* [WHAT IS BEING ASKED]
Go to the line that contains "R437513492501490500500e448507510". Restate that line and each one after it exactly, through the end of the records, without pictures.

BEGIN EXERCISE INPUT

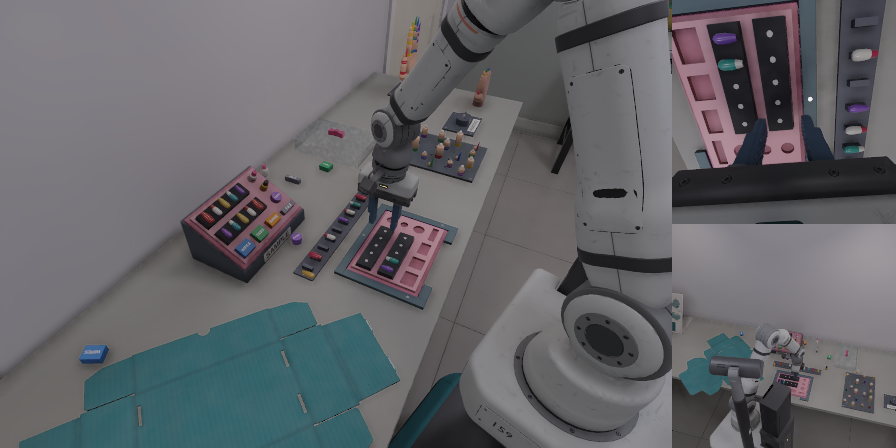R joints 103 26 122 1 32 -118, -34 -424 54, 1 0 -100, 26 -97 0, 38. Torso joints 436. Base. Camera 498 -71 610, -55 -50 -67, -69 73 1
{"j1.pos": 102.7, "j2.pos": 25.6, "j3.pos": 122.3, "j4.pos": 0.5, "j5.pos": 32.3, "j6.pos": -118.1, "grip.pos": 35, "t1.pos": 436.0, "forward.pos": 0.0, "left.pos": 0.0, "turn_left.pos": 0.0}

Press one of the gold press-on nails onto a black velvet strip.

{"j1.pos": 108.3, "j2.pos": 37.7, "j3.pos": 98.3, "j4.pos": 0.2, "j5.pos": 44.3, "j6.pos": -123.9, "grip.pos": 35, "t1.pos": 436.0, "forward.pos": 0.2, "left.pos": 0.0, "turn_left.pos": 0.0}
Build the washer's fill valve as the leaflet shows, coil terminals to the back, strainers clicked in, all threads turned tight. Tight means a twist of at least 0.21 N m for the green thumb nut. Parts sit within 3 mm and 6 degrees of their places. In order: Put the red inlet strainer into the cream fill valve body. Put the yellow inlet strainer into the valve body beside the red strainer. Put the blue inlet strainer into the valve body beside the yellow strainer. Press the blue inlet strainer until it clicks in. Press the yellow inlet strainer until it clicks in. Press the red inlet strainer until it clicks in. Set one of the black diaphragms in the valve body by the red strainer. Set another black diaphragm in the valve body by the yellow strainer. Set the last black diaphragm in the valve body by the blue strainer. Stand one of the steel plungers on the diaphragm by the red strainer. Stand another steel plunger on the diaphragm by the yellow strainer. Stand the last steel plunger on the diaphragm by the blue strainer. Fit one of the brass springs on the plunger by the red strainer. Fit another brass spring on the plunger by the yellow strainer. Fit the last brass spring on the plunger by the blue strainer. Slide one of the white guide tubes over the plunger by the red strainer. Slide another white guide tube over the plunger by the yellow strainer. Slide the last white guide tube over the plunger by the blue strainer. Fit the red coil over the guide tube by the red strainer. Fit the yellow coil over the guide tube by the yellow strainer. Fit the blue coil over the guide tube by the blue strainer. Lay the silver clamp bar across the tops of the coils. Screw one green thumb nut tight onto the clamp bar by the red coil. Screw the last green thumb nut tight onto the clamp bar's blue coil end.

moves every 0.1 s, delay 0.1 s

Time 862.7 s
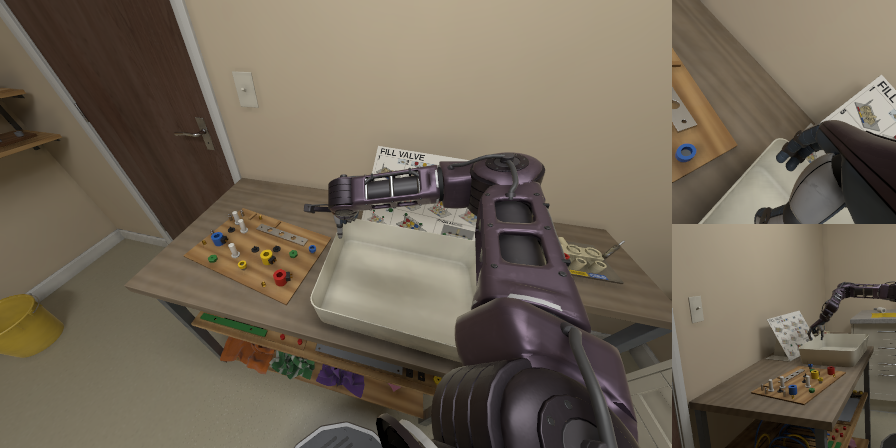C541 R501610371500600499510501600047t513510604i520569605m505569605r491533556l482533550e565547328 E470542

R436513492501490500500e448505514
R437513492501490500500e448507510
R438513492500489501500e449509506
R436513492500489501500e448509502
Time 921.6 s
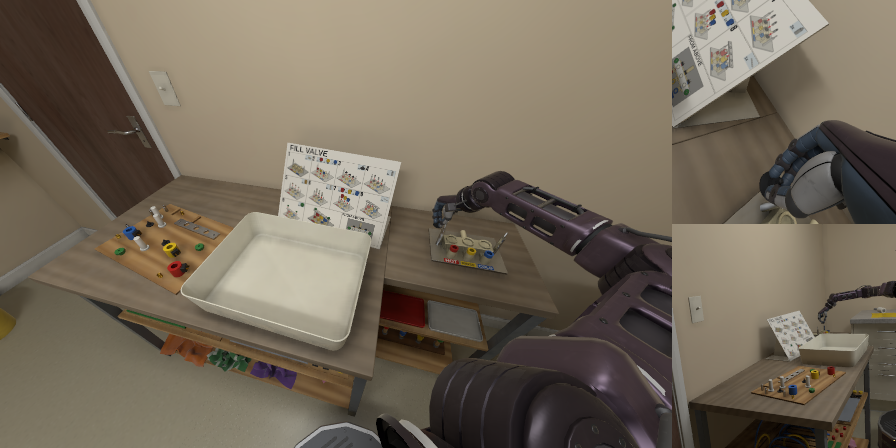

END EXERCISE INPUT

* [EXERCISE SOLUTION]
R437513492501490500500e448507510
R438513492500489501500e449509506
R436513492500489501500e448509502
Time 921.6 s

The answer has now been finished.